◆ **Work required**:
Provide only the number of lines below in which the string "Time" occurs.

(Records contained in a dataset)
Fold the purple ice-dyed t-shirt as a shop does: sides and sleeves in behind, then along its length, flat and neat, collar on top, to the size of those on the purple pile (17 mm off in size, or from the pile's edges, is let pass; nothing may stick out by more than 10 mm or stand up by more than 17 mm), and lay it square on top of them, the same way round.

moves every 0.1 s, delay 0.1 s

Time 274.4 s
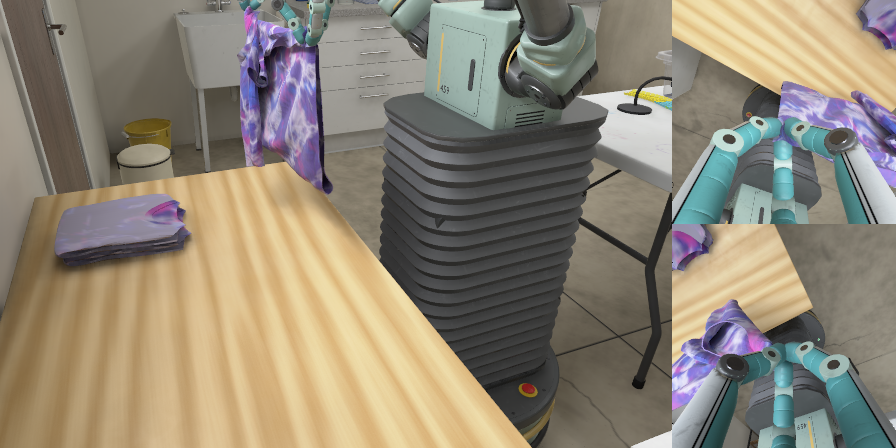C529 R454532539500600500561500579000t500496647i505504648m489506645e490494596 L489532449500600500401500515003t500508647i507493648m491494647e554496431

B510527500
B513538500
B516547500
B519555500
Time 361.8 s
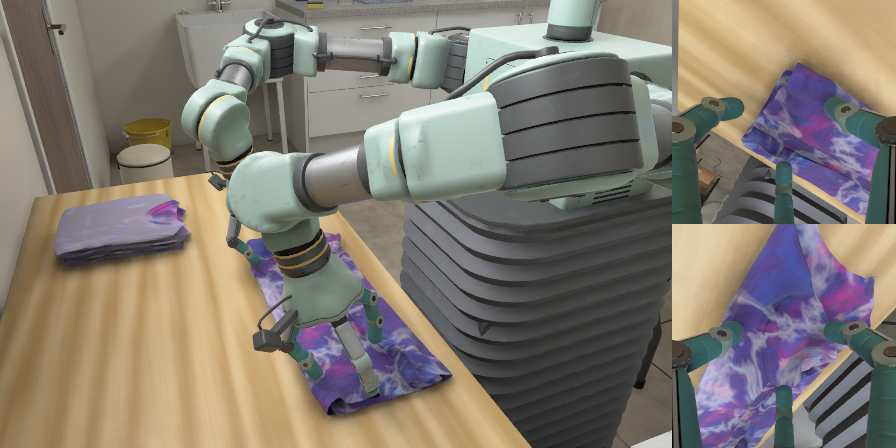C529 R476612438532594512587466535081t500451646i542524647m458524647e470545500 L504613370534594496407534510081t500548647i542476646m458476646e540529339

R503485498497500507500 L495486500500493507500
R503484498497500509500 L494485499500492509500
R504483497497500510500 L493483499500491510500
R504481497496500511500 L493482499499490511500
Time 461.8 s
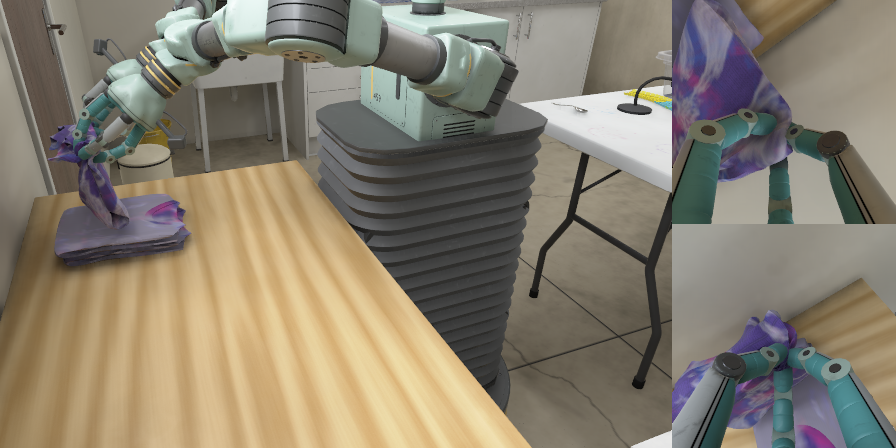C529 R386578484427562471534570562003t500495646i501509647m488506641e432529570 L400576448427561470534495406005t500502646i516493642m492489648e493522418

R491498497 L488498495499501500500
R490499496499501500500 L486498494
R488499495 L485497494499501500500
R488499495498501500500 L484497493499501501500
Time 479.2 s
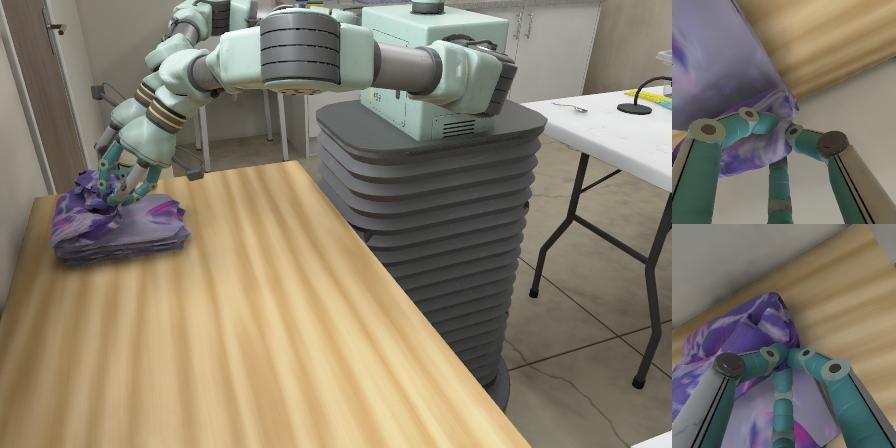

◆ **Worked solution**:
4